Most horror flicks are satisfied with the humble goal of tossing about a few chills. The more ostentatious may even try to snatch a good night’s sleep from the viewer. This Titanic beast wants the whole bag of marbles and it’s not going to rest until every inch of peaceful space in your brain is demolished. THE EXORCIST has extracted not nights, but years of sleep deprivation from its ill prepared audience. It has given rise to vomiting, fainting and perhaps most frighteningly, church attendance. Who can explain the mystery of its power? It’s indisputable that all involved, director, writer and cast were all at the top of their game, but it almost seems as if the film built its own damn self with bricks forcibly pried from our collective unconscious.
It’s about a little girl who’s possessed by the devil, a scary idea for sure, but many other films have attempted this plot and delivered nothing. (I’m looking at YOU, many other films!) Why won’t this movie step down? Why won’t it behave? After decades you’d think it’s power would have waned some or at least by now we could laugh at it like so many other bugaboos from our past and say, “I was scared of that? What was I thinking?” No such luck. This baby won’t budge.

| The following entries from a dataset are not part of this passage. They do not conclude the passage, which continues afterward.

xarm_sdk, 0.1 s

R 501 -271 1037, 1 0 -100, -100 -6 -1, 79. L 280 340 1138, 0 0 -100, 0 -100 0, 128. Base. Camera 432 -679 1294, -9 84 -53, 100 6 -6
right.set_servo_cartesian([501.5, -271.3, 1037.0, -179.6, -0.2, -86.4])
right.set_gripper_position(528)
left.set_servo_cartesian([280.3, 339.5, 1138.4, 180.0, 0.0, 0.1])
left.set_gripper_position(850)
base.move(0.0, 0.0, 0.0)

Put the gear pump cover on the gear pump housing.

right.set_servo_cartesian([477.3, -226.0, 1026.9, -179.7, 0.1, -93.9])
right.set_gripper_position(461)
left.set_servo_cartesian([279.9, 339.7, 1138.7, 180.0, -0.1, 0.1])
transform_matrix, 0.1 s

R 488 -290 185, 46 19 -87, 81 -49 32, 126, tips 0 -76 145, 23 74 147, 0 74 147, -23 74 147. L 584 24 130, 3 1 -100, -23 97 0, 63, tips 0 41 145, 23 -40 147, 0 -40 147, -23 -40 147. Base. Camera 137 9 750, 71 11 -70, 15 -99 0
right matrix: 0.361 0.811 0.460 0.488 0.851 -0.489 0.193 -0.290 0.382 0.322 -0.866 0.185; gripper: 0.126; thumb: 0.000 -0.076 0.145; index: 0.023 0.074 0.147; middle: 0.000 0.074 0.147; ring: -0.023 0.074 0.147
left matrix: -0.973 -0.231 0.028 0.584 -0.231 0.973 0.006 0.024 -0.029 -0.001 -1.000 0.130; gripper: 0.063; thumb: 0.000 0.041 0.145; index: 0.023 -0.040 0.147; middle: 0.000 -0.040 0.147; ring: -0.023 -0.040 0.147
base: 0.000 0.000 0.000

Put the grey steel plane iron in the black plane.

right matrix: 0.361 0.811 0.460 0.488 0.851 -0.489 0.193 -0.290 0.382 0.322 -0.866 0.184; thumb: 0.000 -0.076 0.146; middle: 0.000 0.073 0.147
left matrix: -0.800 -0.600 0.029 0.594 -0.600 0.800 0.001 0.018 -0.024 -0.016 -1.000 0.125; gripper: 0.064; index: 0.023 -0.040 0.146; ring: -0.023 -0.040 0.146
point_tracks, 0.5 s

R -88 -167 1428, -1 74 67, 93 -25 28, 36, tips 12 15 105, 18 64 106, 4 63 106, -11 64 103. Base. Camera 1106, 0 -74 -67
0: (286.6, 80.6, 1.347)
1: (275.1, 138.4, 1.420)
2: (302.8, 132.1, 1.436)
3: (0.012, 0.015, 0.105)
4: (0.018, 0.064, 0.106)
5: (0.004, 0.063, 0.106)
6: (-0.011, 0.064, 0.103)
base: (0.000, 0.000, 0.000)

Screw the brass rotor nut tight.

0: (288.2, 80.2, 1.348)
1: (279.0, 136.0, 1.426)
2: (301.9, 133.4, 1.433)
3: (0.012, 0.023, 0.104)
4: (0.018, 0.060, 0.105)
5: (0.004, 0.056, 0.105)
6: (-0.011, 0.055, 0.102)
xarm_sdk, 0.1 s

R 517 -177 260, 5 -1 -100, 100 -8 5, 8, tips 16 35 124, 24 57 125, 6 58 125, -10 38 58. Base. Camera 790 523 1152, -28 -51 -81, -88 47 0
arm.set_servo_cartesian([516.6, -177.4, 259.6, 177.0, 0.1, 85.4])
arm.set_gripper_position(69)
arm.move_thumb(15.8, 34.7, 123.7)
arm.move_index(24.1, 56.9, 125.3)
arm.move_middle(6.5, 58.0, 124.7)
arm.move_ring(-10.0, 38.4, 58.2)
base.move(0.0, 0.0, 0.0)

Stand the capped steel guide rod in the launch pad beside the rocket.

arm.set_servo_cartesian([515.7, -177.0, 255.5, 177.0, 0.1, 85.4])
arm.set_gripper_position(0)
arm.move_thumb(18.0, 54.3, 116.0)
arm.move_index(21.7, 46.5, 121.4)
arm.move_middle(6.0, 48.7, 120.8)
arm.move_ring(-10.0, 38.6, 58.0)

It may be because it’s about so much more then just that little girl. It never flinches juggling ideas about good, evil, guilt, morality, life, death, and the simple truths about human existence that most popular entertainment beats back with a stick. Above all else though, this shit is scary. The enemy is not the begrudged victim of a prank gone wrong but evil itself. I’m talking old as time, famine, cancer, Auschwitz, JENNA ELFMAN type evil. I have heard atheists claim to be immune to the horrors found here. If that’s the case, then that’s their best selling point and it should be used more often as a recruitment tool.
Director WILLIAM FRIEDKIN and writer PETER BLATTY are often busy trying to convince us that the film closes on a happy ending that reveals good’s triumph over evil. I’ll allow that the book does succeed at making this point, but as far as the film goes I’m not buying that haunted swamp land. I get that Father Karras (a supernaturally natural JASON MILLER) sacrifices himself to save Reagan (irreplaceable traumagod LINDA BLAIR) and that’s no small shakes or anything, but for this viewer’s psyche, it’s too little too late. Evil can levitate, spew pea soup, twist it’s head fully around and make aspersions towards good’s mother’s recreational time in hell, and good’s snappy comeback is jumping out a window? It doesn’t comfort me. It doesn’t comfort me one bit.
God, do I really have to bother? Head spinning, pea soup upchuck, the staircase, MAX VON SYDOW’s Magritte inspired arrival, frickin’ Captain Howdy all over the place. Pazzuzu waltzing around, Karras’s freaked out dream about his mom. That horrible hospital head machine. Masturbation with a crucifix? “The sow is mine!“…the whole damn thing. The whole damn thing is indelible.